Outre l’em­bou­tis­sage, le repous­sage des métaux est éga­le­ment un pro­cédé très éco­no­mique. Le filage du métal est un métier très ancien. La tôle fine a été uti­li­sée pour fabri­quer des usten­siles à un stade pré­coce. Au cours des der­nières décen­nies, grâce à Amé­lio­ra­tion de la tech­no­lo­gie (auto­ma­ti­sa­tion) abou­tis­sant à une méthode de fabri­ca­tion effi­cace. En par­ti­cu­lier pour la pro­duc­tion de pièces à symé­trie de révo­lu­tion – petites et moyennes quan­ti­tés – le filage des métaux est supé­rieur aux autres pro­cé­dés. Dans le cas de la fila­ture des métaux, un disque de tôle est pressé de manière cen­trale – avec le pré-éta­leur – contre le moule de fila­ture et mis en mou­ve­ment de rota­tion. Le rou­leau de filage remo­dèle pas à pas l’é­bauche cir­cu­laire en rota­tion jus­qu’à ce que le maté­riau soit en contact avec la forme de filage. Le pro­ces­sus de for­mage est contrôlé au moyen de deux axes. Grâce à un contrôle par­fait du pro­ces­sus, l’é­pais­seur de la paroi du maté­riau reste presque constante. Comme les pièces ont une bonne forme et une bonne pré­ci­sion dimen­sion­nelle, il n’est géné­ra­le­ment pas néces­saire de les usi­ner. Outre le for­mage d’é­bauches, les com­po­sants déjà pré­for­més, tels que les pièces embou­ties, peuvent éga­le­ment être réduits en dia­mètre par repous­sage. Le for­mage s’ef­fec­tue très loca­le­ment grâce au pro­cédé. Par consé­quent, seules de faibles forces sont néces­saires, contrai­re­ment à l’em­bou­tis­sage profond.

Outre le filage auto­ma­tique, le filage manuel reste aujourd’­hui indis­pen­sable pour les pro­to­types / pièces d’é­chan­tillons et les petites séries pour les domaines les plus divers, tels que les pro­duits tech­niques, les lampes / réflec­teurs, les articles ména­gers, mais aussi les pro­duits de design de haute qualité.

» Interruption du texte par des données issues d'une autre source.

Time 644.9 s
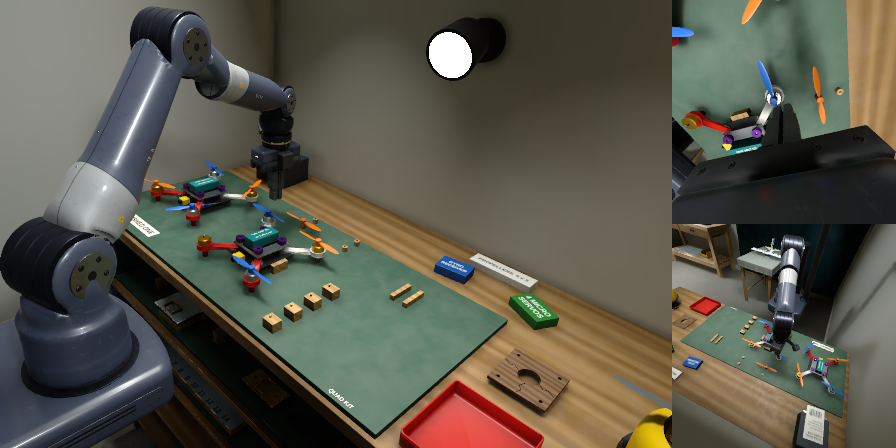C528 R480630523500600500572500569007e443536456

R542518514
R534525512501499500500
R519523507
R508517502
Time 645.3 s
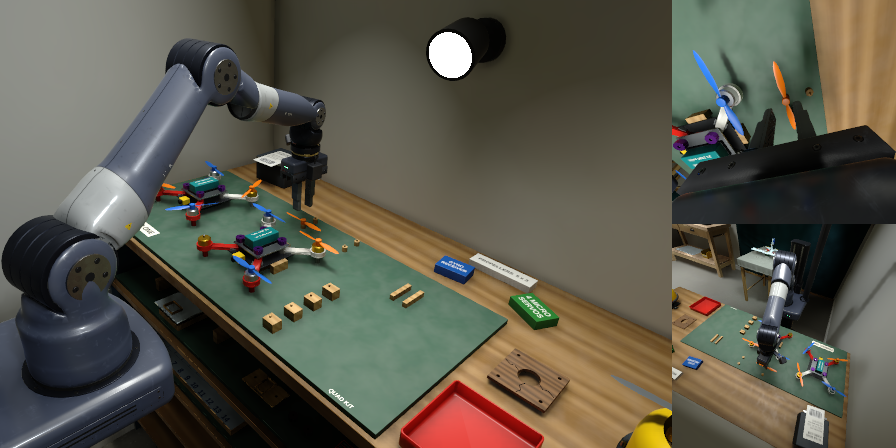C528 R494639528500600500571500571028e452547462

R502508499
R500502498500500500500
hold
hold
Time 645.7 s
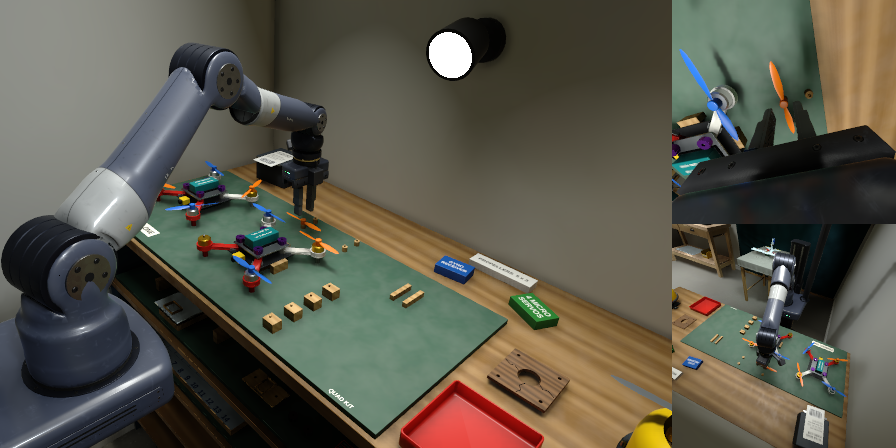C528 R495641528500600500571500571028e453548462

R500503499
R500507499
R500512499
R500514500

Le pres­sage par pro­jec­tion est une forme par­ti­cu­lière de filage, c’est un pro­cédé pré­cis qui uti­lise un rou­leau de filage par pro­jec­tion pour « pro­je­ter » les molé­cules d’un maté­riau, d’un plan à un autre. Les pièces coniques sont pro­duites par le rou­leau en saillie (rou­leau de filage) qui se déplace paral­lè­le­ment au moule en saillie (moule de filage). Sous sa pres­sion, le maté­riau (ébauche cir­cu­laire) se déplace axia­le­ment, la paroi devient plus mince (s0 fois sin α) et la par­tie de l’é­bauche cir­cu­laire qui n’a pas encore été usi­née est per­pen­di­cu­laire à l’axe. La sur­face est très for­te­ment com­pri­méepar ce pro­cédé et – du côté du moule de pro­jec­tion – pré­sente éga­le­ment une très bonne qua­lité de sur­face.

Gra­phique : Pres­sion d’é­ti­re­ment de la projection

Presse à étirer par projection

Embou­tis­sage pro­fond hydromécanique

Dief­fen­ba­cher

L’em­bou­tis­sage hydro­mé­ca­nique avec notre Dief­fen­ba­cher per­met d’ob­te­nir des rap­ports d’em­bou­tis­sage plus éle­vés qu’a­vec les pro­cé­dés d’em­bou­tis­sage classiques.

 

  • des géo­mé­tries complexes
  • tubes expan­sés
  • Inter­sec­tions dans la mise en forme
  • Pièces à haute qua­lité de surface
  • Pièces fabri­quées à par­tir de feuilles multicouches
  • Pro­to­types
  • Pro­duc­tion de petits et moyens lots

Vers l’em­bou­tis­sage hydromécanique

Entant que l’un des prin­ci­paux four­nis­seurs d’hy­dro­for­mage en Europe et en Suisse, notre par­te­naire Egro Indus­trial Sys­tems AG dis­pose d’une presse de 900 tonnes avec une pres­sion Hydro­mec de 1’000 bars. Avec cette presse, la gamme de ser­vices peut être cou­verte jus­qu’à une taille de pièce de 1’400 mm x 1’600 mm. Les pièces éti­rées coniques et para­bo­liques sont pro­duites en une seule fois avec ce procédé.

Pro­cé­dure

Dans la pro­duc­tion de pièces embou­ties exi­geantes avec des rap­ports d’em­bou­tis­sage plus impor­tants, des formes plus com­plexes ou des exi­gences accrues en matière de qua­lité de sur­face, il est sou­vent avan­ta­geux d’u­ti­li­ser le pro­cédé d’em­bou­tis­sage hydro­mé­ca­nique en – une – étape au lieu du pro­cédé d’em­bou­tis­sage conven­tion­nel en – plu­sieurs – étapes.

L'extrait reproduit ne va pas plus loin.